When an autonomous vehicle interacts with other traffic participants, the awareness of the intentions of these participants strongly impacts the safety and reliability of its decision-making. Fig. 1 shows an intersection case where an ego vehicle (EV) plans a left turn while avoiding collisions with opponent vehicles (OVs) and pedestrians from the opposite direction. Understanding the intentions of these participants (e.g., moving fast or slowly) facilitates the design of a safe and flexible policy.

intersection

Figure 1. An intersection scenario.

Approach

This project provides a correct-by-design solution for intention-aware control of uncertain autonomous agents. By formulating unknown intentions of traffic participants as discrete-valued random variables, we derive a stochastic control problem for epistemically uncertain agents with a belief-space specification.
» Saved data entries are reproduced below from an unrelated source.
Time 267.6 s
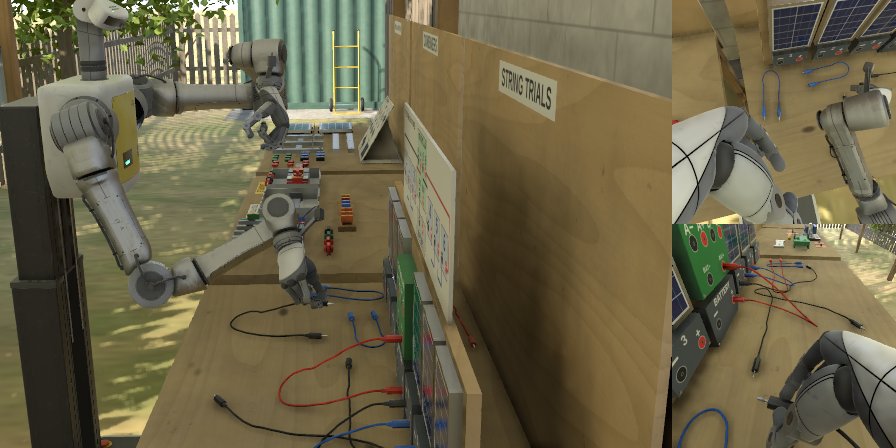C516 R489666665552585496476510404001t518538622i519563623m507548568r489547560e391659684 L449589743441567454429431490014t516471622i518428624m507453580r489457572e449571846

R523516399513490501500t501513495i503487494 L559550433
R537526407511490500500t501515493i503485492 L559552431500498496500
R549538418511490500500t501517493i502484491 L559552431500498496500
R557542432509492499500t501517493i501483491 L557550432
In this way, the risk is quantified as the probability of not satisfying certain belief-space specifications, and the control problem is aimed to restrict the risk with a predefined threshold. Then, we use stochastic expansion to convert this challenging stochastic control problem into a tractable deterministic control problem with an STL specification. This allows us to solve a challenging intention-aware control problem using off-the-shelf tools, such as shrinking-horizon MPC based on Mixed-Integer Planning (MIP). With assumed intention models, the solved intention-aware controller allows automatic policy adjustment and ensures strict risk limitation.
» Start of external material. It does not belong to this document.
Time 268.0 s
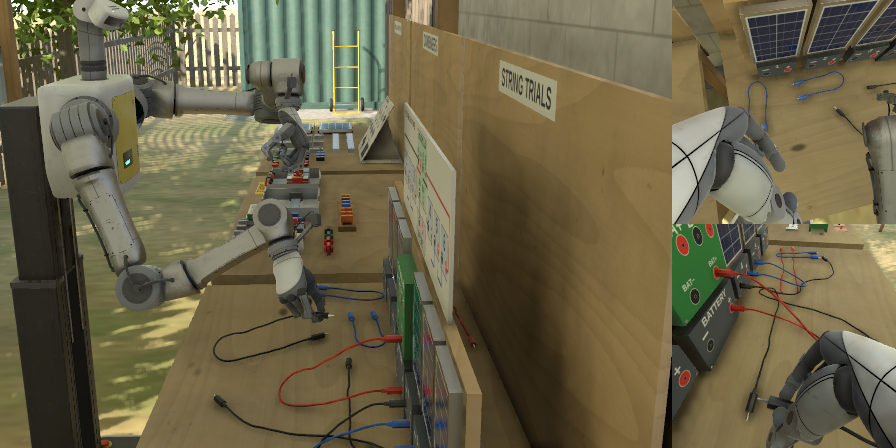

Fig. 2 shows the comparison between a conventional no-aware controller and the proposed intent-aware controller. The blue blocks are sampled OVs subject to a multi-modal distribution, corresponding to speeding up, constant speed, and slow down intents. The results clearly show that the EV with a no-aware controller may collide with a speeding up OV, while the intent-aware vehicle can effectively avoid collision with all possible OVs.

intersection intersection

Figure 2. The comparison between no-aware (left) and intent-aware (right) controllers.

Installation

Requirements

Operating system

  • Windows (compatible in general, succeed on 11)
  • Linux (compatible in general, succeed on 20.04)
  • MacOS (compatible in general, succeed on 13.4.1)

Python Environment

  • Python 3.11
  • Required Packages: numpy, numpoly, scipy, treelib, matplotlib, importlib-metadata.

Required Libraries

Quick Installation

  1. Install conda following this instruction;

  2. Open the conda shell, and create an independent project environment;

conda create --name intentaware python=3.11
  1. In the same shell, activate the created environment
conda activate intentaware
  1. In the same shell, within the intentaware environment, install the dependencies one by one
conda install -c anaconda numpy
conda install -c conda-forge numpoly
conda install -c anaconda scipy
conda install -c conda-forge treelib
conda install -c conda-forge matplotlib
conda install -c conda-forge importlib_metadata
  1. In the same shell, within the intentaware environment, install the libraries gurobipy, stlpy, and chaospy:
python -m pip install gurobipy
pip install stlpy
pip install chaospy
  1. Last but not least, activate the gurobi license (See How To). Note that this project is compatible with gurobi Released version 11.0.1. Keep your gurobi updated in case of incompatibility.

Quick Run

  • Lead to the example directory;
  • Lead to the overtaking or the intersection folder;
  • Run the main script main.py;
  • Rendering constraints may take up to 1 to 2 minutes, depending on the computational performance;
  • Plotted figures automatically saved in the data subfolder.

Special visualization functions

If using config/record function, be sure to install ffmpeg first and make sure its installation folder shows up in the PATH environmental variable.

License

This project is with a BSD-3 license, refer to LICENSE for details.